This is meant to be a replacement for GNU parallel written in Go. This started as a learning exercise in dealing with parallelism in Go, but has since become a tool that I regularly use.
The tool will start a worker for each CPU and work through the list of jobs that you give it. The amount of workers is configurable.
This tool is striving to only use stdlib packages.
Install using go get github.com/mylanconnolly/parallel
or some other means.
The most straightforward usage would be:
# Want to calculate the MD5 sum of every file in /etc?
$ find /etc -type f | parallel md5sum
# Want to only use two workers for the same thing?

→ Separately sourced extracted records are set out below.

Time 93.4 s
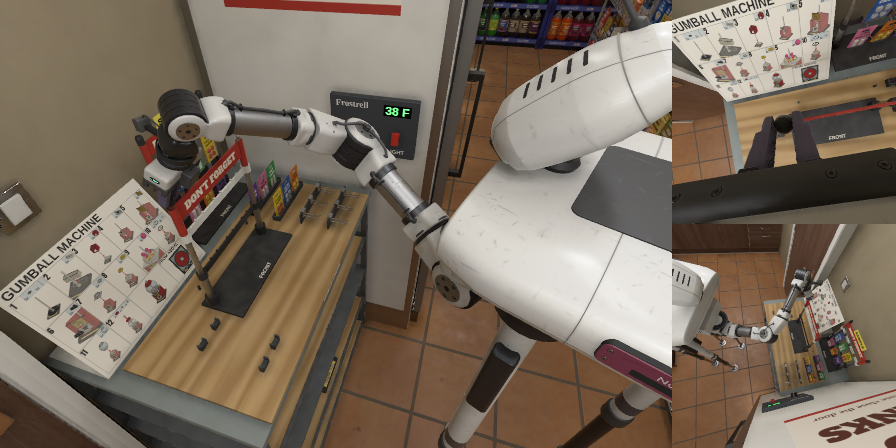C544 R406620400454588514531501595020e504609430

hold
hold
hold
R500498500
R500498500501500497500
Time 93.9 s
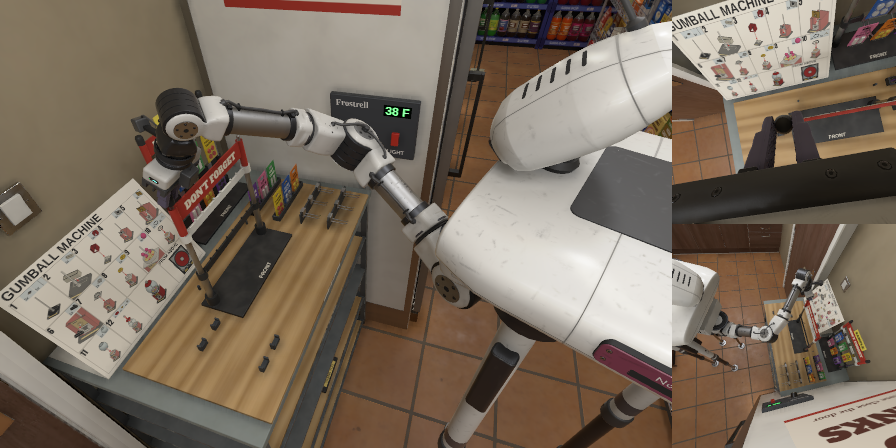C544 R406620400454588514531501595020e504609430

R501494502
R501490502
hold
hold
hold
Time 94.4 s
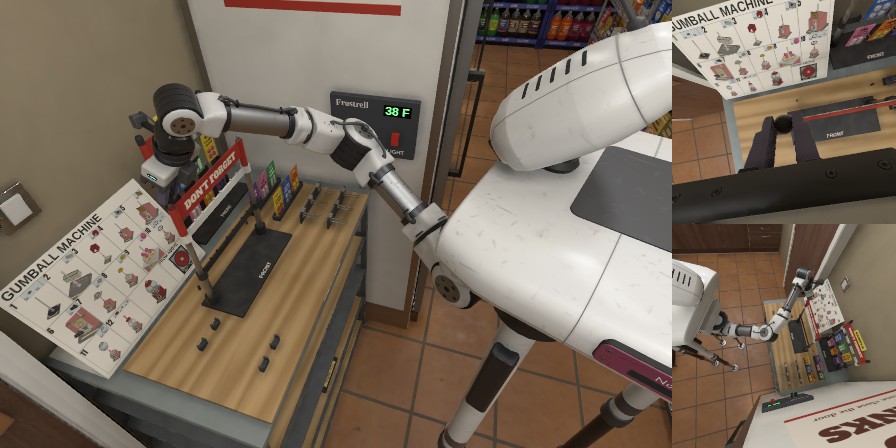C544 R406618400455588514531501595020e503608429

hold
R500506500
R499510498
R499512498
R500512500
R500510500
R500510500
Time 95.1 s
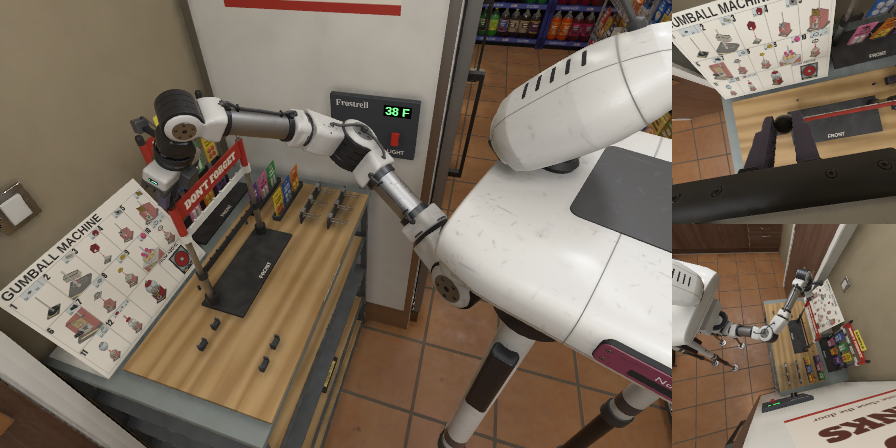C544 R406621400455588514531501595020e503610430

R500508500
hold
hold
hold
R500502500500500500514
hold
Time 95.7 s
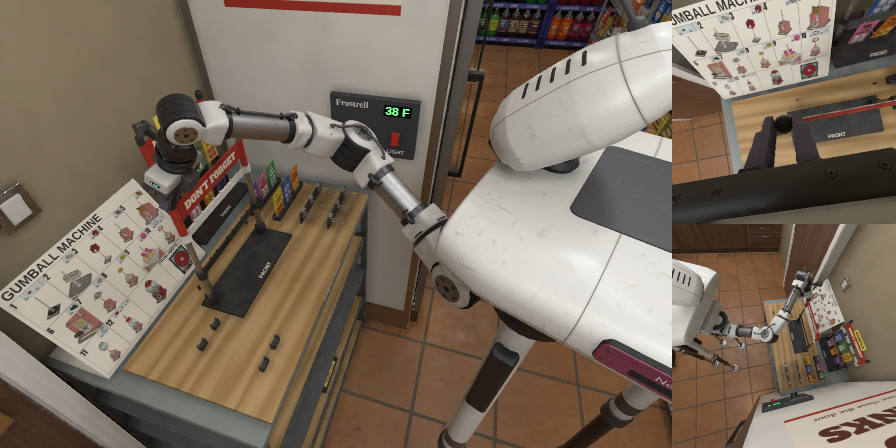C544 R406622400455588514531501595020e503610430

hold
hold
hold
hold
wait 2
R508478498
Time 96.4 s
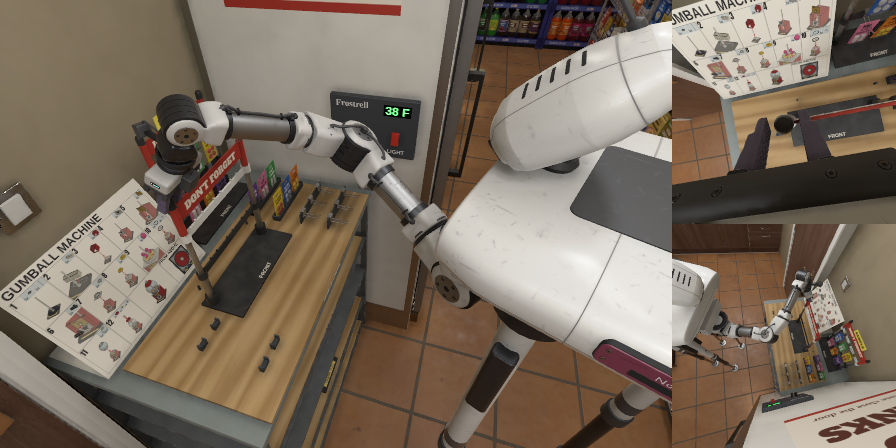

$ find /etc -type f | parallel -j 2 md5sum
You can utilize Go templates when performing a command using the -t
flag. When
using the -t
flag, you do not need to specify the command (it will be ignored
if you do).
The following fields are available when using templates:
Field | Definition |
---|---|
{{.Cmd}} |
The path of the command specified, for example echo or md5sum |
{{.Input}} |
The current input that we received via stdin or input file |
{{.Start}} |
The time that parallel was started |
{{.Time}} |
The time that the current operation began |
In addition, the following functions are available in templates:
Function | Help |
---|---|
toUpper |
Transform the string to uppercase |
toLower |
Transform the string to lowercase |
absolutePath |
Get the absolute path of a filename |
basename |
Get the basename of a file path |
dirname |
Get the directory of a file path |
ext |
Get the extension of a file |
noExt |
Get the file path without an extension |
Some examples below:
# Copy some files up a level (utilizing template pipelines).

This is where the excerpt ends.